Too often and too long ago but the time which had seamed his face and taken his hair had also curbed his impatience. As it would curb Jeld's. As it would teach him that, while a monk needed to feel, yet that feeling must not be too narrow, too intense. It was right to care for the sick-but all the sick. To be concerned over the poor-but all the poor. That to burn yourself out over one individual was to rob the rest. To care too much about one building to diminish the importance of all other churches.
Yet the one Carmodyne had built would be missed.
He let his eyes run over the structure as they made their way back. A computer had determined stress levels and tolerances, the optimum spans and arches, but an artist had placed his own imprint on the whole and the man finally responsible had sealed that with his own peccadilloes.
The carving, for instance, had he ordered the mason to be so outrageous? The mosaic in the south transept-had he planned the transfiguration when light struck it at certain times of the day? Curtains had shielded the area and nullified the original intention-if intention it had been-but could the subtle depiction of interwound figures have been anything else? The explicit activity in which they were engaged?

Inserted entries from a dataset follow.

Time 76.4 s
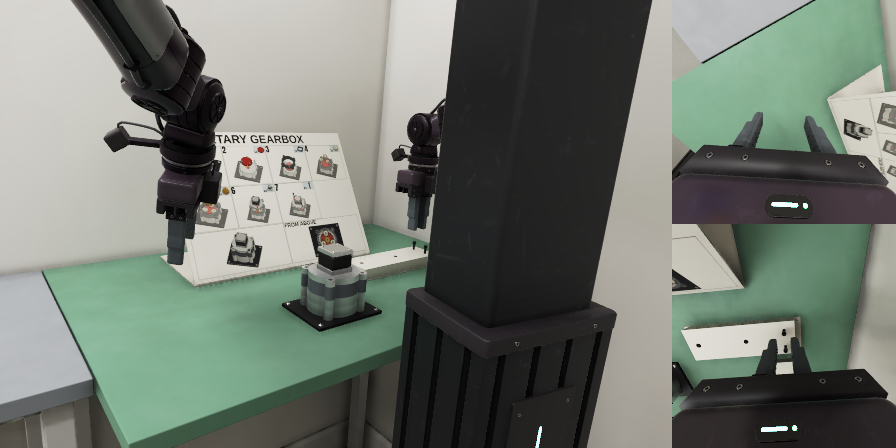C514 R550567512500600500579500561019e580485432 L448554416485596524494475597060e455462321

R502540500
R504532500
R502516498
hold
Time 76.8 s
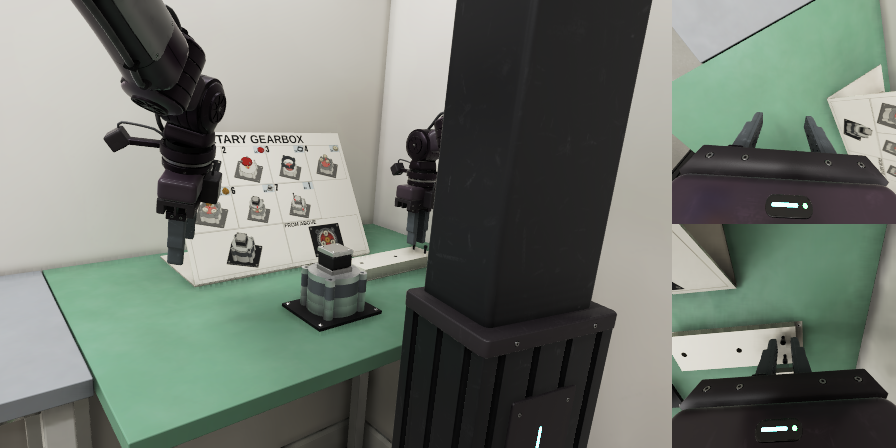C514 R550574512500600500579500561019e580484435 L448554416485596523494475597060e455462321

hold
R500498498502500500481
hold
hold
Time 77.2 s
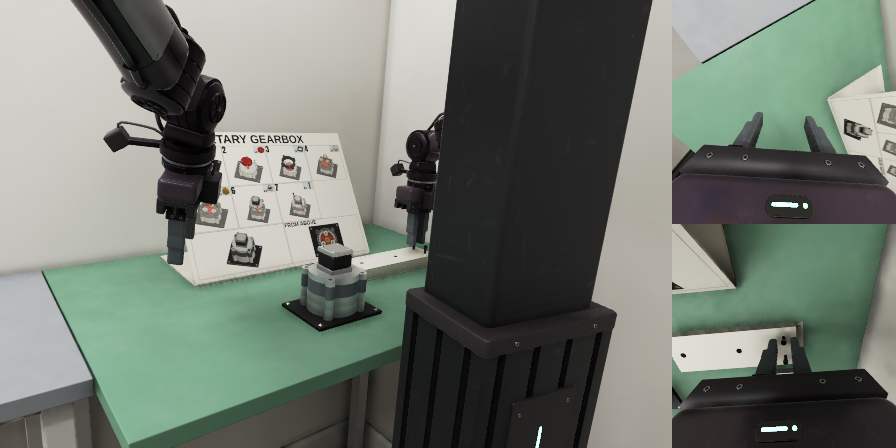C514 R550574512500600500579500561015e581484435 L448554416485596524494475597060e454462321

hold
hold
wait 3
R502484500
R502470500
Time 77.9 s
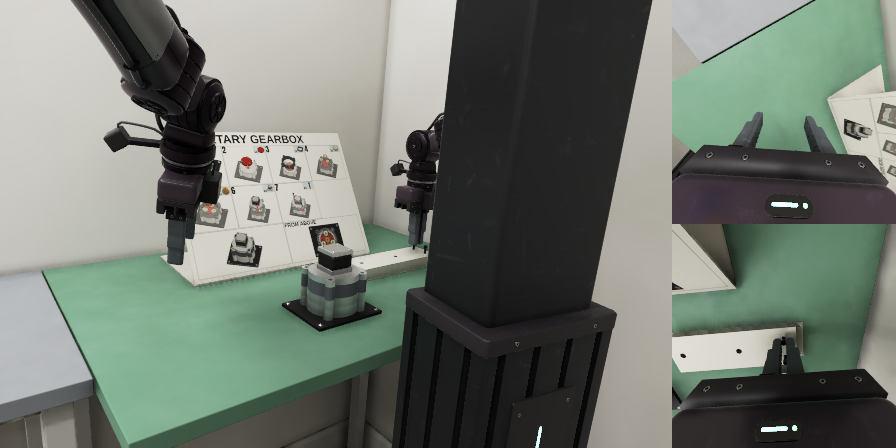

A scene not likely to appeal to the new owner with her reputation for fastidious modesty. One probably exaggerated but built on a foundation of truth. He had been right not to have mentioned it, the carving had been enough, but Tobol didn't think he had made a mistake. The woman was grown, adult, a person of experience and one who must know something of the basic facts of life. Sex, of course, but more than that; the humor which lurked in unsuspected places as did farce and tragedy, pleasure and pain.
Would she sell?
Tobol recalled the way she had looked when examining the exterior of the church. Her eyes had held contempt if not for the building then for the man who had ordered it. The reason he had shown her the carving; if bad blood had existed between them the depiction may have shown a side of her uncle she hadn't known.
By contrast the interior of the church was dark; the light which had illuminated the tessellated floor now touching the upper reaches, casting smoke-like shadows on the groins, the vaulted spaces. In the dusk the suppliants waited with their usual patience. As he took his place one came to kneel in the cubicle before him; a man with a pale, tormented face, thin, knotted hands which clenched and clenched again as if they were animals beyond his control.